A developer built a public tracker to answer one question: is the Strait of Hormuz open for shipping? The project landed 484 points on Hacker News, but the builder’s candid admission in the comments reveals a common agent plumbing problem. Live ship-tracking APIs cost too much for a side project, so they manually copied JSON snapshots from an unnamed source instead.
This is not a story about geopolitics. It is a story about the infrastructure gap between real-time data feeds and what you can actually afford to poll when building an agent that monitors real-world state changes.
The Data Ingestion Problem
Maritime tracking APIs like MarineTraffic and VesselFinder charge hundreds to thousands of dollars per month for live AIS (Automatic Identification System) data. For a production logistics agent or a hedge fund monitoring oil shipments, that cost is justified. For a developer trying to track whether a single chokepoint is blocked, it is not.
The builder’s workaround:
- Find a source that exposes ship position data as JSON
- Manually copy the JSON payload
- Parse it locally
- Display a binary state (open or closed) based on ship density
This works until the upstream source changes its schema, rate-limits your IP, or goes offline. You have no SLA, no versioning, and no way to detect drift except when your parser breaks.
Polling Architecture for Manual Snapshots
When you depend on manual data collection, your agent’s polling loop has to degrade gracefully. Here is the failure surface:
| Failure Mode | Detection Method | Mitigation |
|---|---|---|
| Schema drift | JSON parse error or missing expected keys | Schema validation layer with alerting |
| Stale data | Timestamp comparison (if available) | Display last-updated timestamp; flag staleness |
| Source offline | HTTP timeout or 404 | Fallback to cached state; surface error to user |
| Rate limiting | 429 response or IP block | Exponential backoff; consider proxy rotation |
| Manual update lag | Human forgets to refresh | Automate the copy step with a scraper (legal risk) |
The project tracks a binary state, but the underlying data is continuous ship positions. That means you need a threshold function: how many ships, in what positions, constitute “open”? If you hardcode the logic, you cannot adapt when blockade tactics change. If you make it configurable, you need a UI or config file that non-technical users can adjust.
Cost-Benefit Threshold for Paid APIs
When does it make sense to pay for a real API? Here is a decision matrix:
Stick with manual scraping if:
- Update frequency is low (hourly or daily)
- You are tracking a single binary state
- Downtime is acceptable
- You have no compliance or audit requirements
Switch to a paid API when:
- You need sub-minute latency
- You are making decisions that cost money (trading, logistics routing)
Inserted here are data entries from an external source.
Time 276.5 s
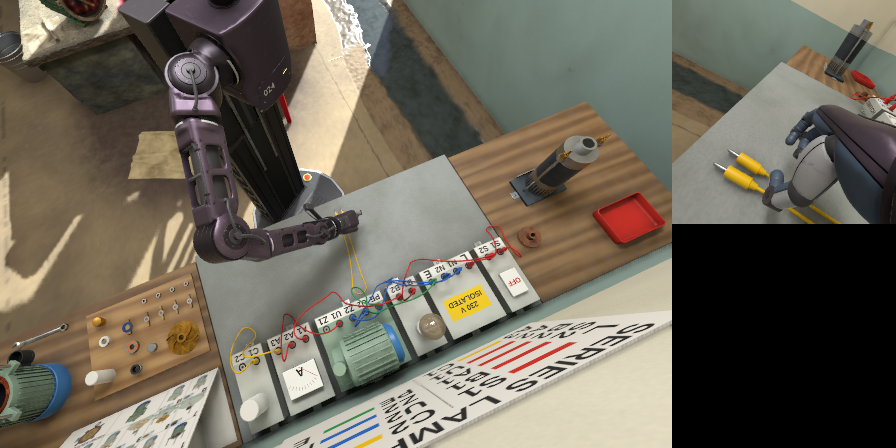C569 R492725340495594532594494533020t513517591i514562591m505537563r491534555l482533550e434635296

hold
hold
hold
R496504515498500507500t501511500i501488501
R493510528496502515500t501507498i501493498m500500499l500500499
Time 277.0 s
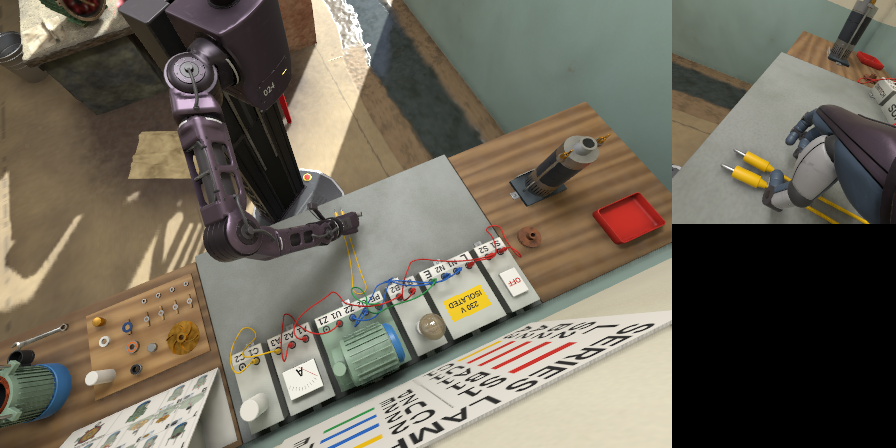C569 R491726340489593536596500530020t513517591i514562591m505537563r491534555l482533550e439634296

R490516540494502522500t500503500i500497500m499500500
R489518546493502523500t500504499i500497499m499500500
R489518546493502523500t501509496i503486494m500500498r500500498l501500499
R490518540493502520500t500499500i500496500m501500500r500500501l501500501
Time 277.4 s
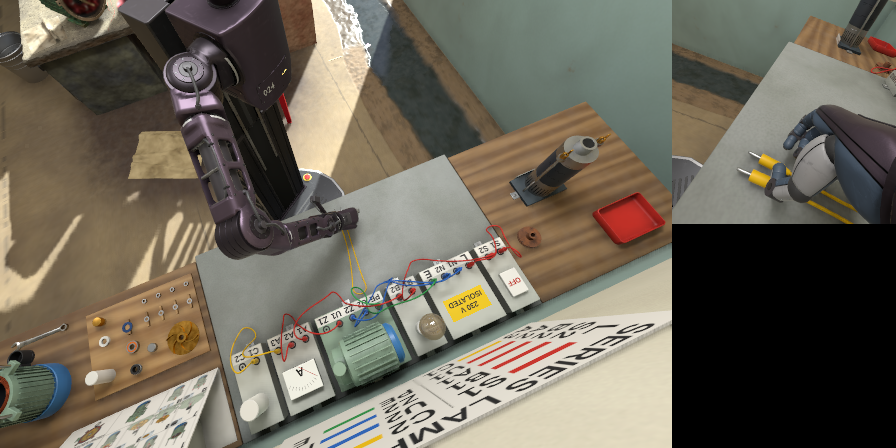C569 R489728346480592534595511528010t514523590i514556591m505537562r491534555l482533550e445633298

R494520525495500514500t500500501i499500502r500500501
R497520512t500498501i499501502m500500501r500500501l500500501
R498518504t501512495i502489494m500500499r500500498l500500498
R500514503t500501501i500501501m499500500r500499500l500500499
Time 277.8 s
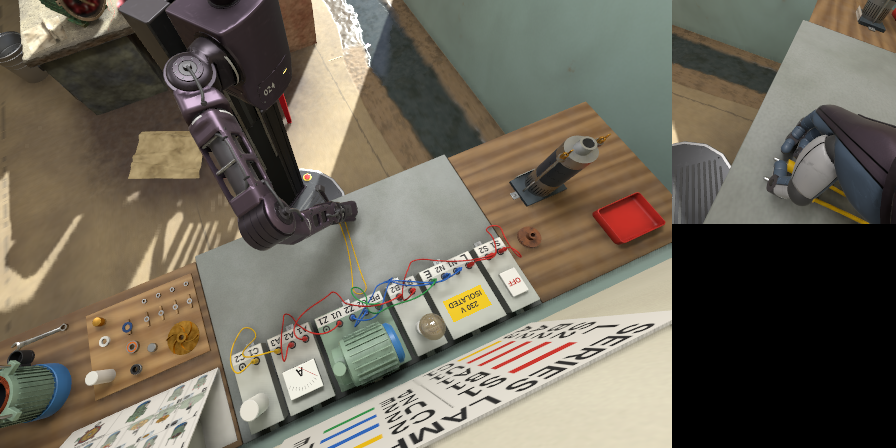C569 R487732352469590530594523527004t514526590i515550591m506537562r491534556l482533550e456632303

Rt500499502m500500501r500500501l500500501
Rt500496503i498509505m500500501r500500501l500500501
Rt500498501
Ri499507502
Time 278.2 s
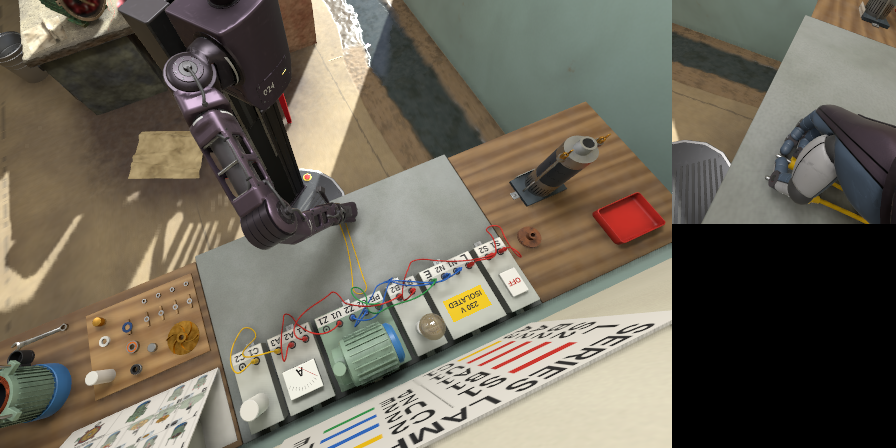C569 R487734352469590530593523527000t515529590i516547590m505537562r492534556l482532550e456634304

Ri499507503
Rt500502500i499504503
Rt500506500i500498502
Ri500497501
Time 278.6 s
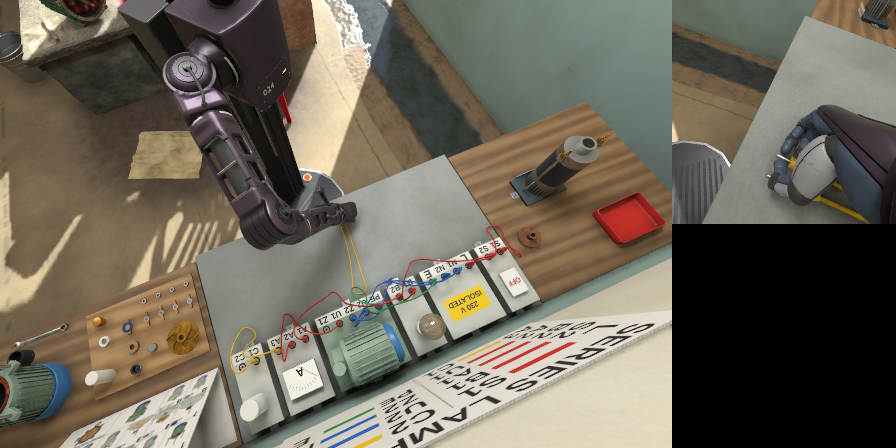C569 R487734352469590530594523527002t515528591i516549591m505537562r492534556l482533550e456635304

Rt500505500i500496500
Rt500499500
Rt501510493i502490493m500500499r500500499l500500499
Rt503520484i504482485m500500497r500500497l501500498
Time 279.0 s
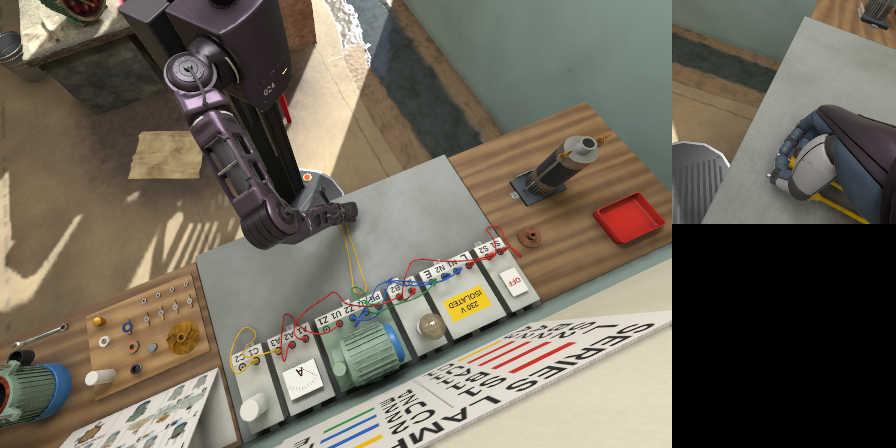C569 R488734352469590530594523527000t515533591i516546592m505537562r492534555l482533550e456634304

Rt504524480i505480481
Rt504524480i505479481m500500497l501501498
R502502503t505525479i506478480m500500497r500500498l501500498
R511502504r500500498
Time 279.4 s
- You need historical data or replay capability
- You are serving external users who expect uptime
For this Hormuz tracker, the builder is in the first category. But if you were building an agent that reroutes tanker shipments or triggers commodity trades, you would need the second.
Implementation Sketch
Here is what a minimal polling agent looks like when you are working with manual JSON snapshots:
import requests
import json
from datetime import datetime, timedelta
class HormuzMonitor:
def __init__(self, json_url, threshold_ships=5):
self.json_url = json_url
self.threshold_ships = threshold_ships
self.last_update = None
self.cached_state = None
def fetch_ship_data(self):
try:
response = requests.get(self.json_url, timeout=10)
response.raise_for_status()
return response.json()
except requests.RequestException as e:
print(f"Fetch failed: {e}")
return None
def is_open(self, ship_data):
if not ship_data or 'ships' not in ship_data:
return None # Unknown state
# Count ships in the strait's bounding box
ships_in_strait = [
s for s in ship_data['ships']
if self._in_strait(s['lat'], s['lon'])
]
return len(ships_in_strait) >= self.threshold_ships
def _in_strait(self, lat, lon):
# Simplified bounding box for Strait of Hormuz
return (25.0 <= lat <= 27.0) and (56.0 <= lon <= 57.0)
def poll(self):
data = self.fetch_ship_data()
if data:
self.last_update = datetime.now()
self.cached_state = self.is_open(data)
# Return cached state if fetch failed
return {
'open': self.cached_state,
'last_update': self.last_update,
'stale': (datetime.now() - self.last_update) > timedelta(hours=1)
}
This pattern applies to any agent that monitors external state: election results, weather events, supply chain disruptions. The key is separating fetch logic from state interpretation and surfacing staleness to the user.
Observability Gaps
When you manually copy data, you lose observability. You cannot answer:
- How often does the upstream source update?
- What is the latency between a real-world event and the data reflecting it?
- How many ships are in the dataset versus how many are actually transmitting AIS?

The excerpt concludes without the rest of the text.